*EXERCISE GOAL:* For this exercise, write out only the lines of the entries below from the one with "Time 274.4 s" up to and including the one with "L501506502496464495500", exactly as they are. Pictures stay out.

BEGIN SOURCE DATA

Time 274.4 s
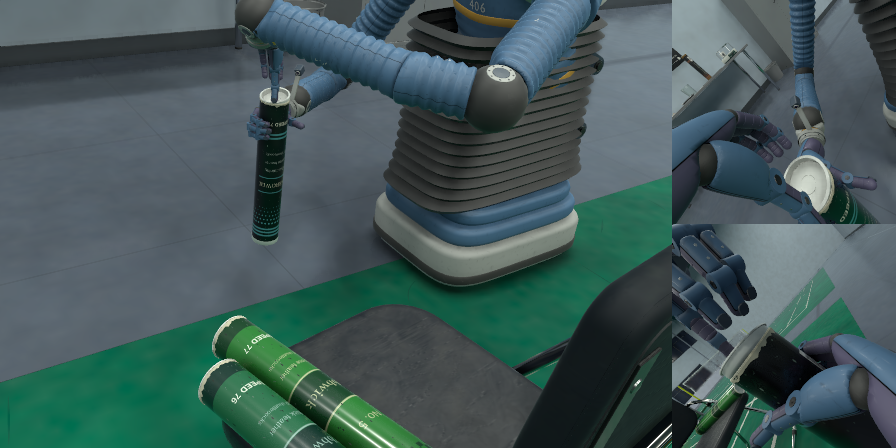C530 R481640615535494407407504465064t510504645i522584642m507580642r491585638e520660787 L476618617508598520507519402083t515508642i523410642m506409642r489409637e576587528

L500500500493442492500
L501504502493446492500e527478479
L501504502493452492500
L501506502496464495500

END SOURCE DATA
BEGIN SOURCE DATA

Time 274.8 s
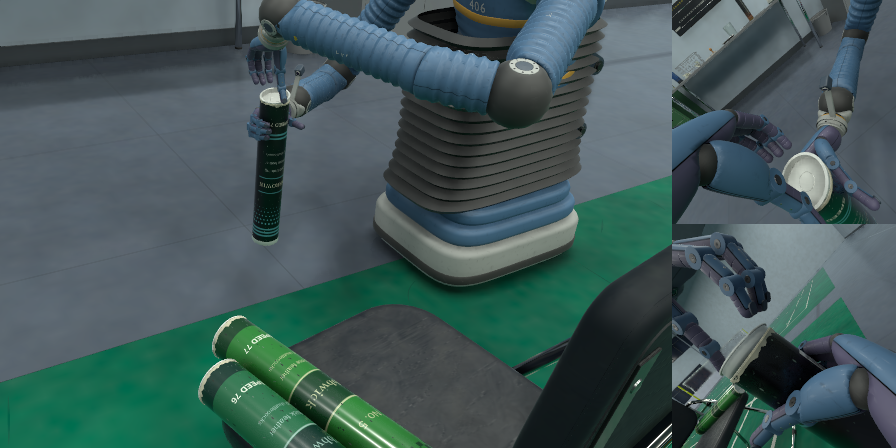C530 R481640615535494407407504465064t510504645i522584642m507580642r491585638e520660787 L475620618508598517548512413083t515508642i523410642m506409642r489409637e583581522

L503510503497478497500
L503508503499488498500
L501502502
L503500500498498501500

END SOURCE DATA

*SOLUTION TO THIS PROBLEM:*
Time 274.4 s
C530 R481640615535494407407504465064t510504645i522584642m507580642r491585638e520660787 L476618617508598520507519402083t515508642i523410642m506409642r489409637e576587528

L500500500493442492500
L501504502493446492500e527478479
L501504502493452492500
L501506502496464495500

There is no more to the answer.